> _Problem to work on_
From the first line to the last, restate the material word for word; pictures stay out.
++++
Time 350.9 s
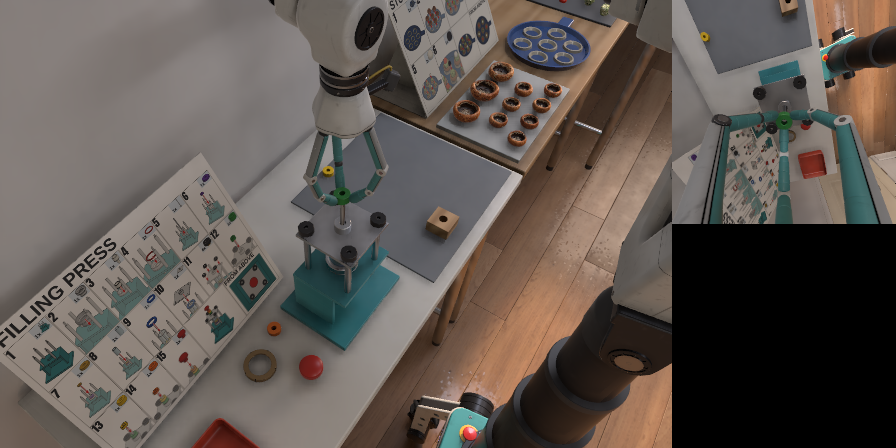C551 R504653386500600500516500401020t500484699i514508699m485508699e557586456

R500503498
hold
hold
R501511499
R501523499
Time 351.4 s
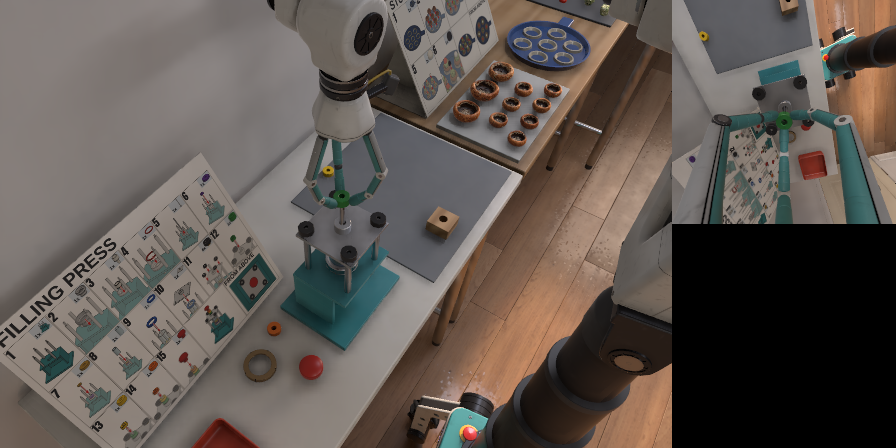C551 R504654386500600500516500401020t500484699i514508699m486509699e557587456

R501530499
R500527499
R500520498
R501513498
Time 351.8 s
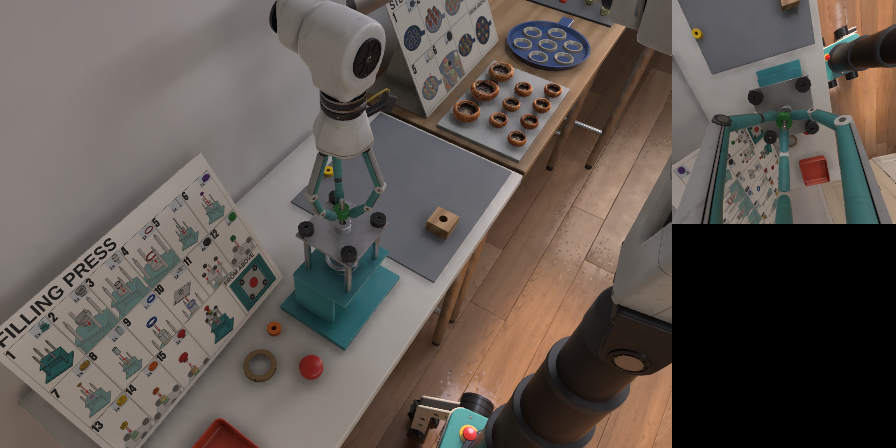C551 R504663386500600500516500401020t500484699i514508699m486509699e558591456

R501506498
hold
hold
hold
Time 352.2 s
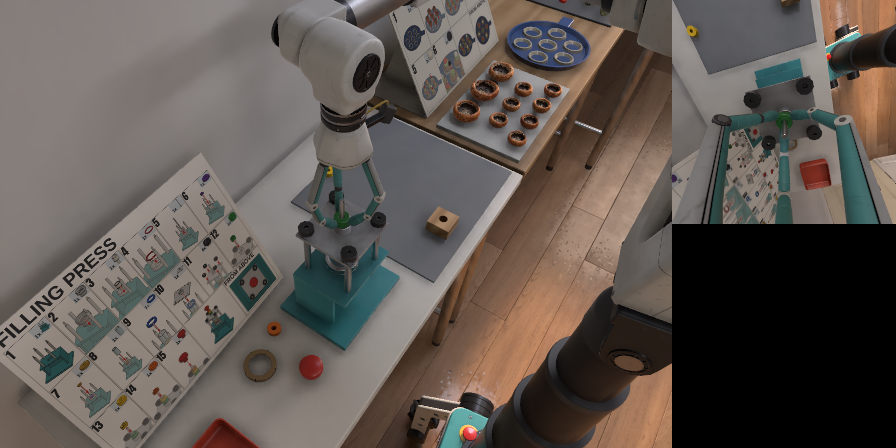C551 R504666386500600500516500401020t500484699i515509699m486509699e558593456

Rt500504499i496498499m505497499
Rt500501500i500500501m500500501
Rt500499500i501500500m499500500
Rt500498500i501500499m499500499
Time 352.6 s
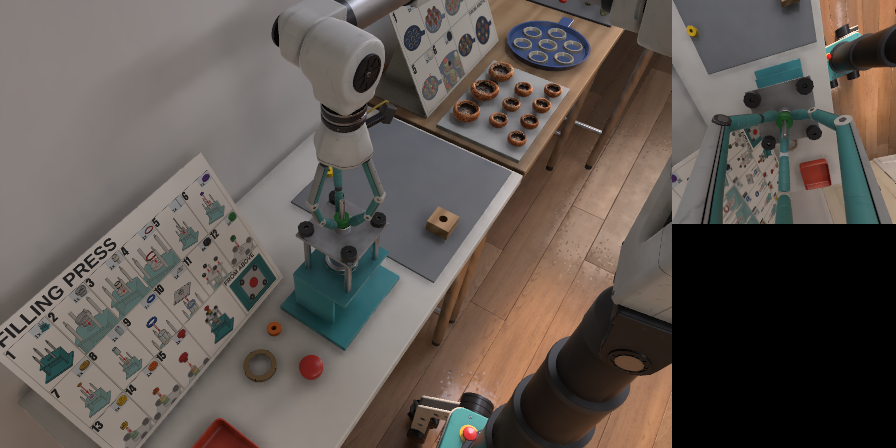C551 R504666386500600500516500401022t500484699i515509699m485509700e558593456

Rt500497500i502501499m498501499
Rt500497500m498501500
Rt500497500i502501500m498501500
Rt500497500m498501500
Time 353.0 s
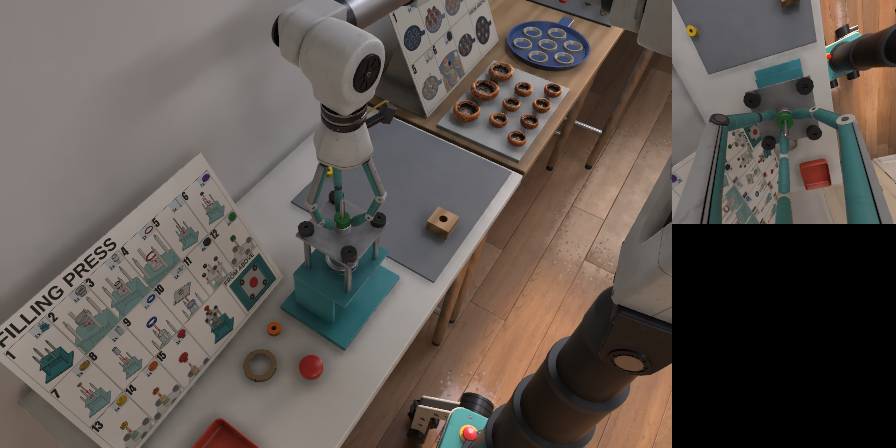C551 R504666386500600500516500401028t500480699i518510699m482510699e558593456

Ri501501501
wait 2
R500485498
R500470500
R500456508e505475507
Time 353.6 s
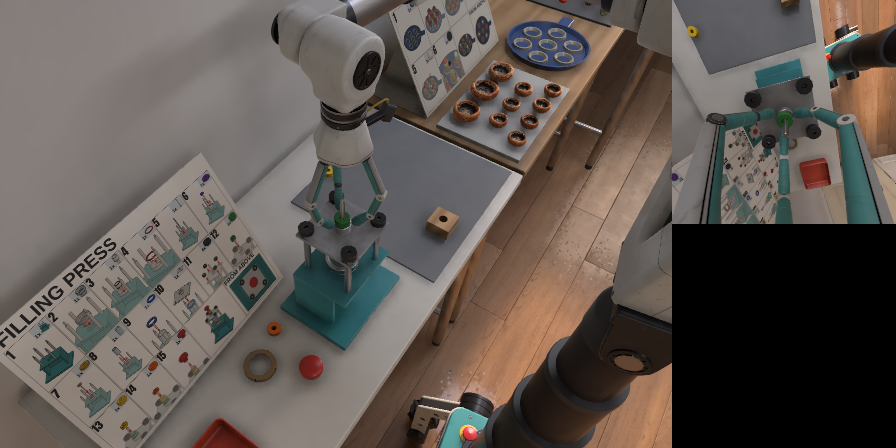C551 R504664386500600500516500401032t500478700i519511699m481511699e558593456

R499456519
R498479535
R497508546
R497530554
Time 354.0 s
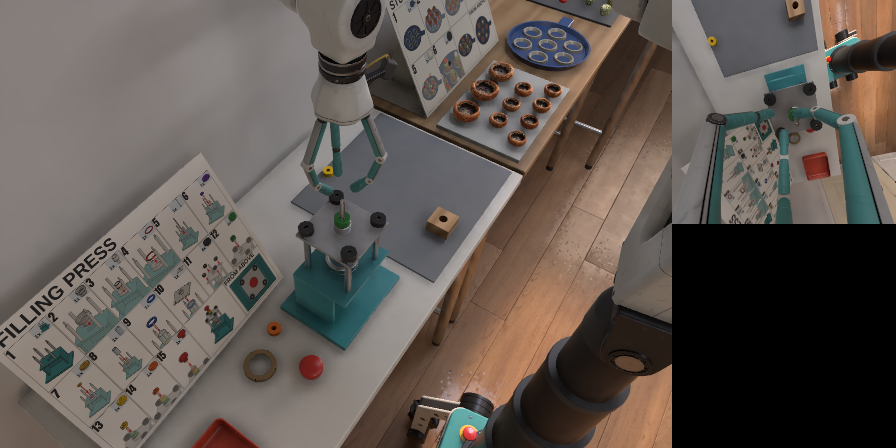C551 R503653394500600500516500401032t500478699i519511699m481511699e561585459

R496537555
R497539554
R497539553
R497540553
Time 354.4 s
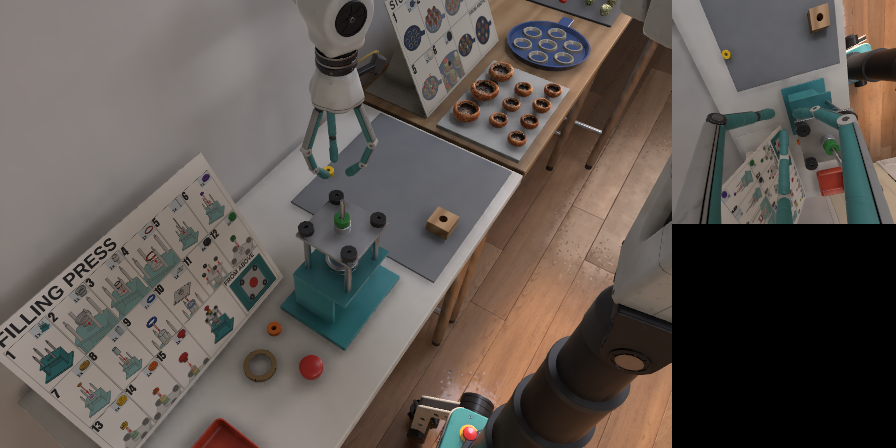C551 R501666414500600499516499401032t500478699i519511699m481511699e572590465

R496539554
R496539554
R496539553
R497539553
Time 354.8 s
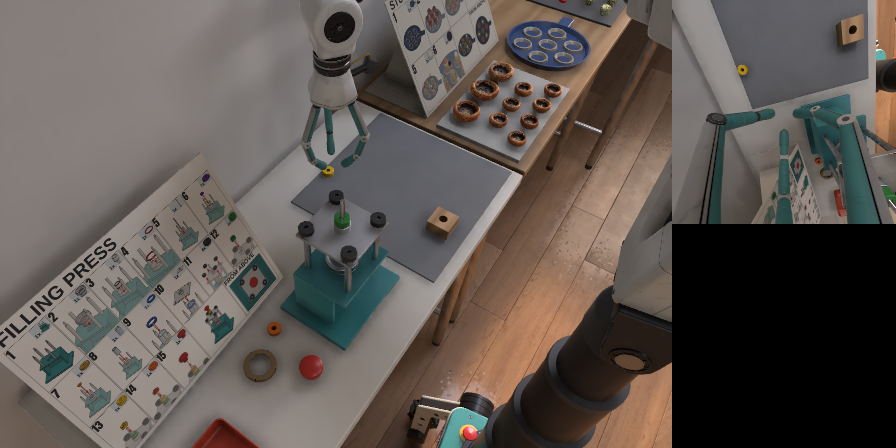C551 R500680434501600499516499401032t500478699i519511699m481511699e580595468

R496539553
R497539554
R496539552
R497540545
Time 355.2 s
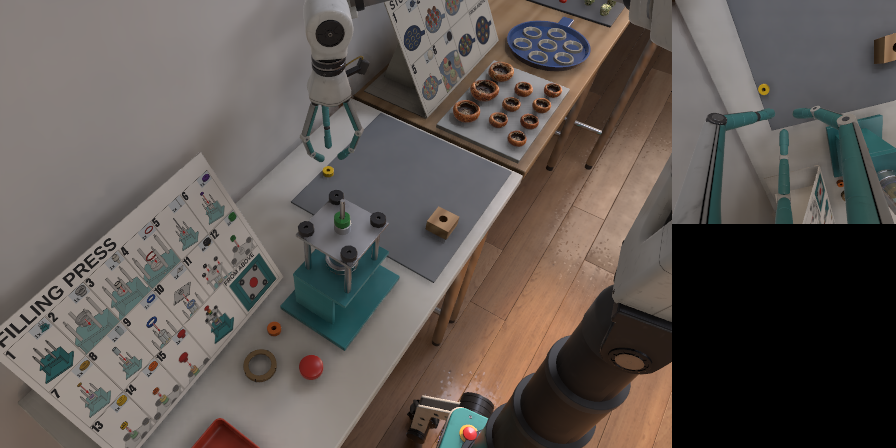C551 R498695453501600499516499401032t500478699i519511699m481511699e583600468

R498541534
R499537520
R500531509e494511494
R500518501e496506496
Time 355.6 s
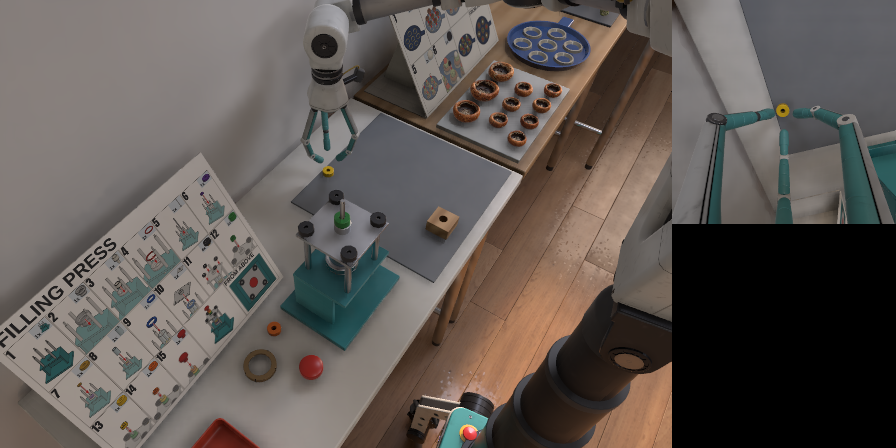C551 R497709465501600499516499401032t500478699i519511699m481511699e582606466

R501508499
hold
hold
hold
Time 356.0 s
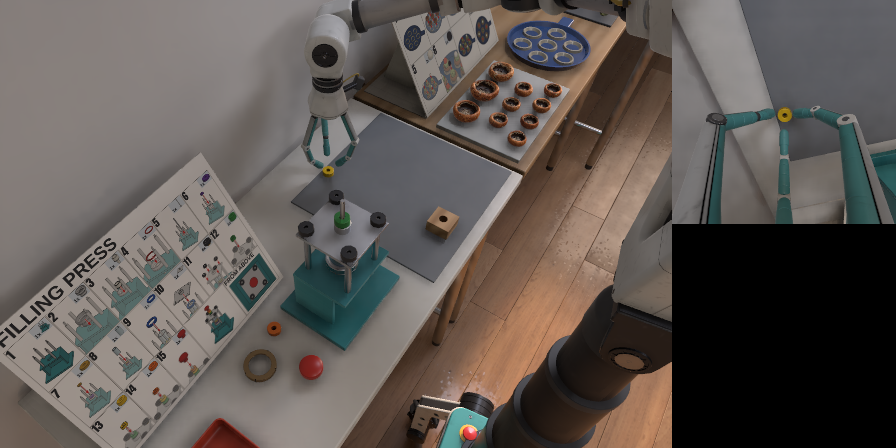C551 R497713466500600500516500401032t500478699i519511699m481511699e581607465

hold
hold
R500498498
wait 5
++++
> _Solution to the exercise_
Time 350.9 s
C551 R504653386500600500516500401020t500484699i514508699m485508699e557586456

R500503498
hold
hold
R501511499
R501523499
Time 351.4 s
C551 R504654386500600500516500401020t500484699i514508699m486509699e557587456

R501530499
R500527499
R500520498
R501513498
Time 351.8 s
C551 R504663386500600500516500401020t500484699i514508699m486509699e558591456

R501506498
hold
hold
hold
Time 352.2 s
C551 R504666386500600500516500401020t500484699i515509699m486509699e558593456

Rt500504499i496498499m505497499
Rt500501500i500500501m500500501
Rt500499500i501500500m499500500
Rt500498500i501500499m499500499
Time 352.6 s
C551 R504666386500600500516500401022t500484699i515509699m485509700e558593456

Rt500497500i502501499m498501499
Rt500497500m498501500
Rt500497500i502501500m498501500
Rt500497500m498501500
Time 353.0 s
C551 R504666386500600500516500401028t500480699i518510699m482510699e558593456

Ri501501501
wait 2
R500485498
R500470500
R500456508e505475507
Time 353.6 s
C551 R504664386500600500516500401032t500478700i519511699m481511699e558593456

R499456519
R498479535
R497508546
R497530554
Time 354.0 s
C551 R503653394500600500516500401032t500478699i519511699m481511699e561585459

R496537555
R497539554
R497539553
R497540553
Time 354.4 s
C551 R501666414500600499516499401032t500478699i519511699m481511699e572590465

R496539554
R496539554
R496539553
R497539553
Time 354.8 s
C551 R500680434501600499516499401032t500478699i519511699m481511699e580595468

R496539553
R497539554
R496539552
R497540545
Time 355.2 s
C551 R498695453501600499516499401032t500478699i519511699m481511699e583600468

R498541534
R499537520
R500531509e494511494
R500518501e496506496
Time 355.6 s
C551 R497709465501600499516499401032t500478699i519511699m481511699e582606466

R501508499
hold
hold
hold
Time 356.0 s
C551 R497713466500600500516500401032t500478699i519511699m481511699e581607465

hold
hold
R500498498
wait 5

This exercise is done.